A quell'ora non c'è possibilità di tornare a casa perché i treni per il capoluogo piemontese ripartono solo dopo molte ore, così prova a trovare un posto dove dormire. Alla fermata del bus per ritornare verso il centro, le si avvicina un ragazzo, giovane e gentile. Le offre di ospitarlo a casa e lei, complice la giovane età e l'inesperienza, si fida e lo segue fino al suo appartamento. Si siede sul divano, guarda Tik Tok, si scambia messaggi con un amico che si trova a Torino. Sembra che tutto sia sotto controllo, ma il 36enne le si avvicina e le fa delle avances.

La ragazza rifiuta molto infastidita, al che lui la picchia, la fa spogliare e poi la violenta. Mentre l'uomo si sta rivestendo, lei riesce a uscire dallo stabile e per fortuna incontra una Volante. Lui viene subito riconosciuto e arrestato: si scopre che è anche recidivo, avendo una condanna per un episodio simile risalente a pochi anni prima. Il legale del 36enne, l'avvocata Rosemary Dos Anjos, nel processo che si è celebrato con rito abbreviato dalla giudice Sara Cipolla, prova tra gli altri argomenti a sostenere che il suo assistito avrebbe l'alibi dell'incomprensione culturale.
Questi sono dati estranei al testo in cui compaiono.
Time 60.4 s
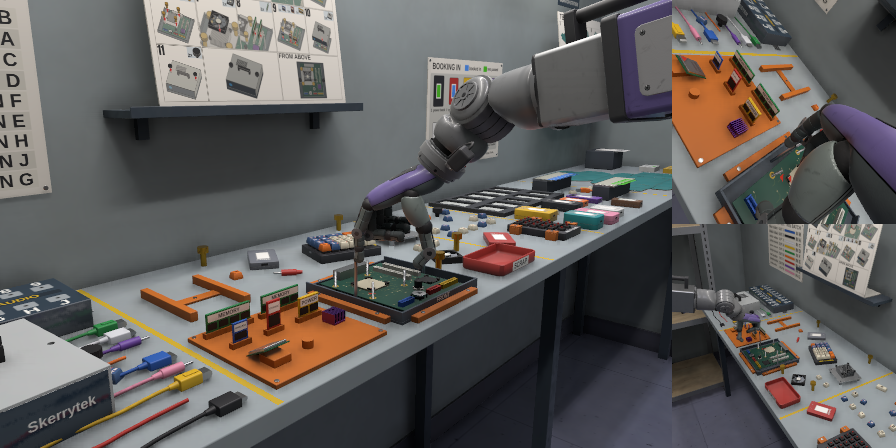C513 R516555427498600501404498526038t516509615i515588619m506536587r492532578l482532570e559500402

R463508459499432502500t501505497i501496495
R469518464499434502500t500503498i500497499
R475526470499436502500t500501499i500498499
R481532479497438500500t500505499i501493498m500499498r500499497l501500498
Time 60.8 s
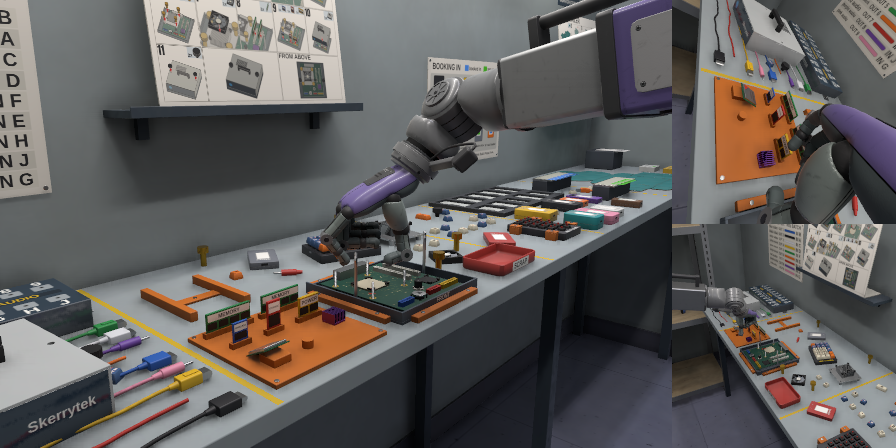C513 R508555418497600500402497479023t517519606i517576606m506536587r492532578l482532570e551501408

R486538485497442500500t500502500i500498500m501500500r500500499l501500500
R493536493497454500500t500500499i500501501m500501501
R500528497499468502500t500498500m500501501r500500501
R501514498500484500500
L'uomo non sarebbe insomma riuscito a cogliere i segnali del dissenso della ragazza. Peccato che, come segnala la gip nel provvedimento di condanna a 6 anni, la giurisprudenza in questi casi è «granitica». «Non c'è onere» da parte della vittima a «manifestare il dissenso», semmai il contrario. Vale sempre il no all'atto sessuale quando «non sussistano indici chiari ed univoci volti a dimostrare la presenza di un pur tacito, ma inequivoco, consenso». Per di più, l'uomo ha picchiato la ragazza (il referto della clinica Mangiagalli dove è stata trasportata subito dopo gli abusi, non lascia alcun dubbio sulle lesioni subite), per cui «nessun fraintendimento sulla base di differenti sistemi culturali».
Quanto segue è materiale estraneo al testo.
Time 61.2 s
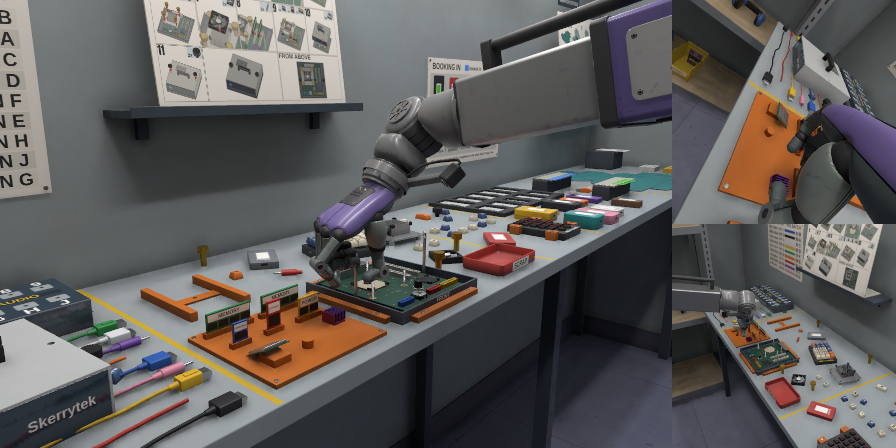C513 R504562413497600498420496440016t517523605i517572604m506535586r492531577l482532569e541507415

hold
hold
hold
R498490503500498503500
L'imputato a processo, peraltro, ha anche mentito dicendo che la ragazza lo avrebbe seguito per «la bianca» (la cocaina, ndr), una circostanza rivelatasi infondata. Quanto alla vittima, segnala sempre la giudice, le «cicatrici» sono ancora presenti, nonostante il percorso intrapreso da diversi mesi con una psicologa.